The answer to this is so much important that I give the answer to it from  
the root of this thread, instead of from the latter leaf.

So it is : Use Check, not Assert.

Here is a concrete example of what you can do with Check and which does  
not work with Assert. The example is detailed, I mean, exposes detailed  
proofs, over what may have been sufficient. This is because I like  
explicit and expressive things, and this was also to be sure nobody could  
miss a single step of the proof and nobody could have any doubt about the  
usefulness of such a approach in software conception.

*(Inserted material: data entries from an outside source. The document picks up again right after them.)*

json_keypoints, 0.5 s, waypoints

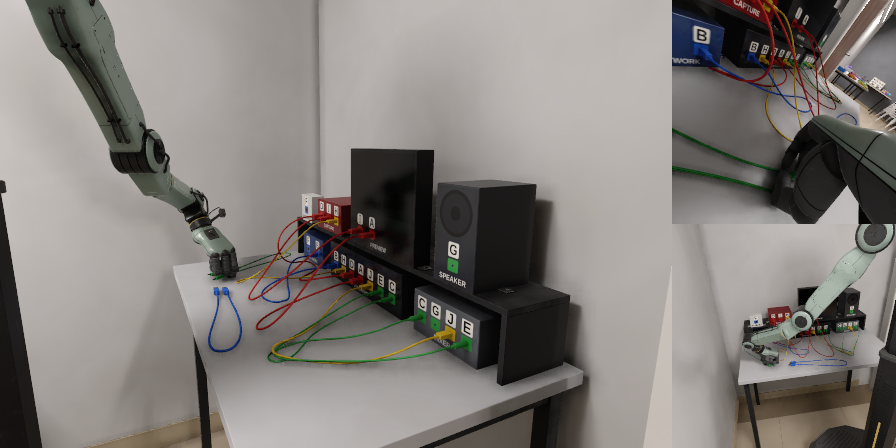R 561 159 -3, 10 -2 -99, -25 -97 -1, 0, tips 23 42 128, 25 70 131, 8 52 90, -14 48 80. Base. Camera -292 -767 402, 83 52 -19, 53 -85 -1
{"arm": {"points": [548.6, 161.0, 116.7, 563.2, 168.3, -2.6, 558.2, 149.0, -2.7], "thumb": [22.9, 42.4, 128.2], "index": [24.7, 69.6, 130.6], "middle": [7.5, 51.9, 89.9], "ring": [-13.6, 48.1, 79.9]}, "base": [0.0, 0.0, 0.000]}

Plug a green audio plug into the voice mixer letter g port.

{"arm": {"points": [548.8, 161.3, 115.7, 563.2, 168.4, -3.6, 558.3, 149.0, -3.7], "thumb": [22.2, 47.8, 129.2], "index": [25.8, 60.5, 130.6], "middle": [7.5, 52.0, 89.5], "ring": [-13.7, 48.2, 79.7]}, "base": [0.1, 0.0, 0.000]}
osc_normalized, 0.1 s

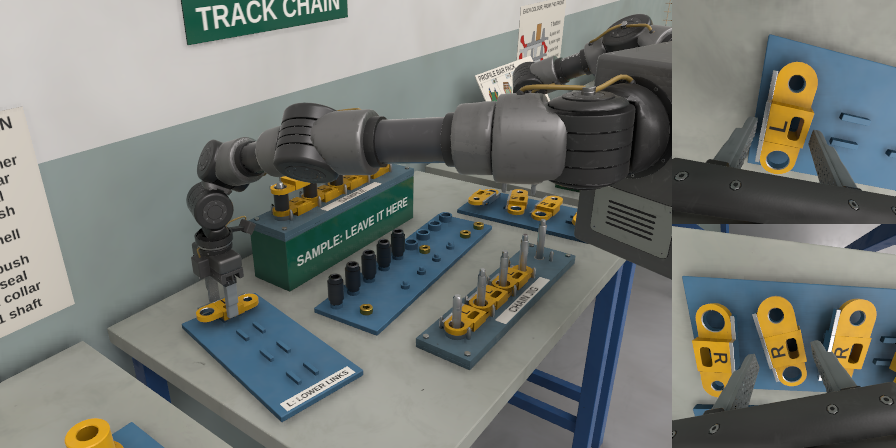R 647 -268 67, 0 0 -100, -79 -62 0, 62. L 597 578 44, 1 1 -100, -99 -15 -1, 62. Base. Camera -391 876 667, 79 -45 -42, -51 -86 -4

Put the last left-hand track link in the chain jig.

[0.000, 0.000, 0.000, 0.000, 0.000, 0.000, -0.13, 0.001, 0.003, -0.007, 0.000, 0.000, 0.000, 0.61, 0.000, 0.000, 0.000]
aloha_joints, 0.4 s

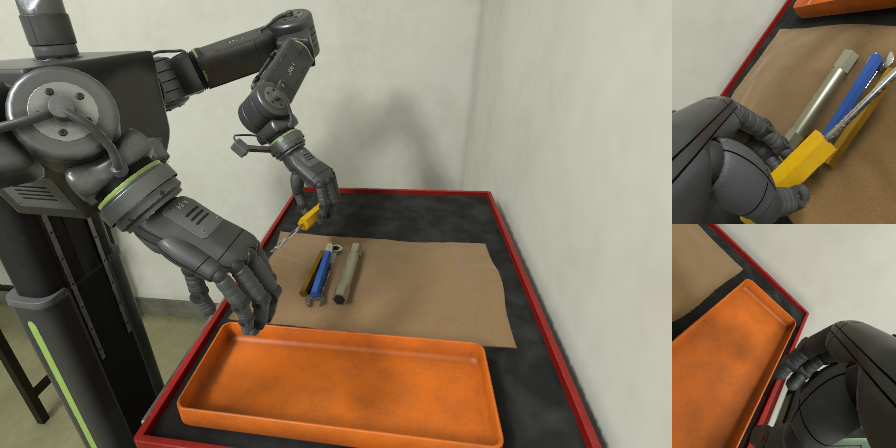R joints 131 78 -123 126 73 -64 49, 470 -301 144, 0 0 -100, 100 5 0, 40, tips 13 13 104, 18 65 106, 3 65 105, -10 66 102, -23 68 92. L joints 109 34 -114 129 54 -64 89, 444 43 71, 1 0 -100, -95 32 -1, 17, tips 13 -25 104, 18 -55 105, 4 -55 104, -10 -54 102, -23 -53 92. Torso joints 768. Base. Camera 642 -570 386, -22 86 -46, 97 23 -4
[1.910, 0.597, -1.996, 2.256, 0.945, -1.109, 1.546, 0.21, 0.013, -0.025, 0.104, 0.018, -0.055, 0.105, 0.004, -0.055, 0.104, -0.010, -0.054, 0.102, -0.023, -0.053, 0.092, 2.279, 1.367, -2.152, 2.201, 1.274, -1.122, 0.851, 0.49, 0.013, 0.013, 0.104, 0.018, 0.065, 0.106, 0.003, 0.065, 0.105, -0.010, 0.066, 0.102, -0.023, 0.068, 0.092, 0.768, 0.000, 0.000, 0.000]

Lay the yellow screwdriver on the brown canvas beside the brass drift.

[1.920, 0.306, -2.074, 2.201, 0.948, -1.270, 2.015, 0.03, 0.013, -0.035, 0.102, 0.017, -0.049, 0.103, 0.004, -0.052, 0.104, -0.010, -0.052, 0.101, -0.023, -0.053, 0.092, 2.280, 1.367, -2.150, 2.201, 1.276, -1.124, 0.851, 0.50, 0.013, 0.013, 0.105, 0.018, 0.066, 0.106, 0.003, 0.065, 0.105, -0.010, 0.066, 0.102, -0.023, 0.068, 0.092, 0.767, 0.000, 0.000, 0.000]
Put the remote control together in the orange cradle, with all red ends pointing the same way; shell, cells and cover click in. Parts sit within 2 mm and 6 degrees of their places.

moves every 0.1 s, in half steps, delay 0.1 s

That's also the  
reason why the exercise upon which this is based, was a bit modified (like  
using two intermediate variables instead of subexpressions.. I do that  
oftenly on my side).

Here is :


    procedure Limit
      (X     : in out Integer;
       Lower : in     Integer;
       Upper : in     Integer)
    --# pre    Lower < Upper;
    --# post  ((X~ < Lower) -> (X = Lower)) and
    --#       ((X~ > Upper) -> (X = Upper)) and
    --#       (X in Lower .. Upper);
    is
    begin
       if X < Lower then
          X := Lower;
       elsif X > Upper then
          X := Upper;
       end if;
    end Limit;

    function Percent_Of_Range
      (Data    : Integer;
       Lowest  : Integer;
       Highest : Integer) return Percent_Type
    --# pre    (Lowest < Highest) and
    --#        ((Highest - Lowest) <= Integer'Last) and
    --#        (((Highest - Lowest) * 100) <= Integer'Last);
    is
       Local_Data : Integer;
       Part       : Integer;
       Whole      : Integer;
    begin
       Local_Data := Data;
       -- Local copy of Data to be allowed to modify it. We only need
       -- a modified version locally, the caller does not need this.

       Limit
         (X     => Local_Data, -- in out.
          Lower => Lowest,     -- in
          Upper => Highest);   -- in.

       Part  := Local_Data - Lowest;
       Whole := Highest - Lowest;

       -- We are to prove that ((Part * 100) / Whole) is in 0 .. 100.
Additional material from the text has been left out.